For more information, see Share your HoloLens with multiple people.

Auto Login

You can also use AutoLogonUser policy to automatically log in to the device with an identity tied to that device. This bypasses the HoloLens 2 login experience, and the user will be able to pick up the device and start using the device straight away. For more information, see Auto login policy controlled by CSP.

Kiosk Mode

For shared HoloLens 2 devices, Kiosk mode is recommended to control which applications are shown in Start menu when a user signs-in to HoloLens. By just allowing only required apps like Remote Assist, you can restrict users signing into the user account settings page using Edge browser by SSO and access user account details inside HoloLens 2 device.

• If you use Microsoft Endpoint Manager (Intune) to manage the devices

  Navigate to Microsoft Endpoint Manager admin center, and create a single or multiple app kiosk mode configuration in Devices | Configuration profiles blade.

• If you use Provisioning Packages to manage the devices

  Use Windows Configuration Designer to configure and deploy single or multiple app kiosk mode provisioning packages. For more information, see Set up HoloLens as a kiosk.

Windows Defender Application Control (WDAC)
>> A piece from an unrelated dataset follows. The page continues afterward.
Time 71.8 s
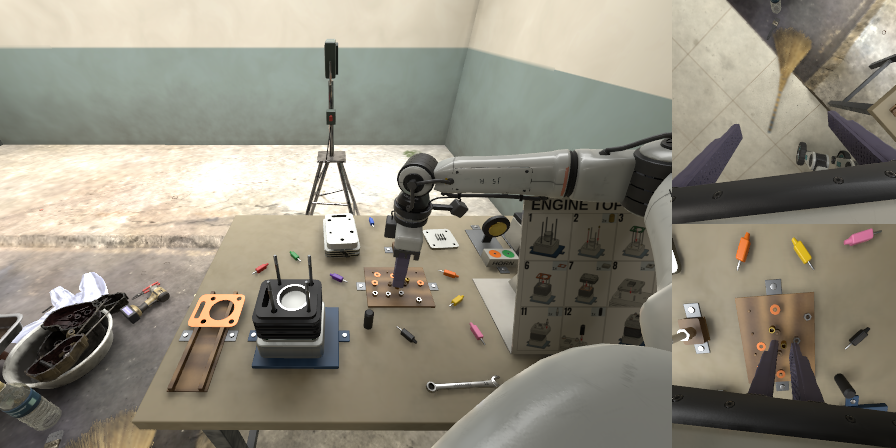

WDAC allows you to configure HoloLens to block the launch of apps. It is different from the Kiosk mode, where the UI hides the apps but they can still be launched. With WDAC, you can see the apps tile but they cannot be launched. For more information, see Windows Defender Application Control (WDAC).

Limitations

Using shared Microsoft Entra account has the following limitations (including but not limited to):

1. Identity – Users cannot use IRIS to sign in on the HoloLens 2 device and are unable to access their work account related content in Microsoft 365.
2. Caller ID / Contacts – Accessing a user’s personal contacts list / most recently called contacts is not possible, and caller ID will show the shared account name rather than the user’s name.
3. User-Based Workflows – It is not possible to use the advanced integrations with field service, as the user being “assigned” work items, is not the user signed into Remote Assist.
4. PIN Sharing – As IRIS sign-in is not possible, Windows Hello PIN number must be shared between the users.

Issues

Using shared Microsoft Entra account poses the following issues to be addressed (including but not limited to):

1. Lack of accountability – With a shared account, there is no way to prove who has used the device, and what was done with the device.
2. Lack of auditing – Audit records will be incomplete, and in the event of an incident, it could be impossible to identify the user.
3. Lacks individual tracking / analytics.
4. Permissions – Advanced permissions cannot be done on a shared account basis.
5. MFA ownership – multifactor authentication (MFA) should be owned by a central authority for shared accounts.
6. PIN reset – When PIN needs to be reset and knowledge as to who owns the MFA on the devices is challenging.

Considerations

You must review and make changes to the following Microsoft Entra settings (including but not limited to) when you want to use shared Microsoft Entra user accounts. When enabling and disabling the following Microsoft Entra settings, extreme care should be taken to make sure that changing theses settings does not cause any issues for existing and new user accounts.

1. Review Administrator Portal access setting in Users | User Settings blade.
2. Review App Registrations setting in Users | User Settings blade.
3. Review Linked account connections setting in Users | User Settings blade.
4. Review User features setting in Users | User features blade.
5. Review Self-service password reset setting in Password reset | Properties blade.
6. Review Join devices to Microsoft Entra setting in Devices | Device settings blade.
7. Review Enterprise State Roaming setting in Devices | Enterprise State Roaming blade.

Warning

Do NOT share, shared account passwords with end users. End users should always use Microsoft Entra account name and associated Windows Hello PIN or use auto login feature to login to HoloLens 2 devices in a shared environment.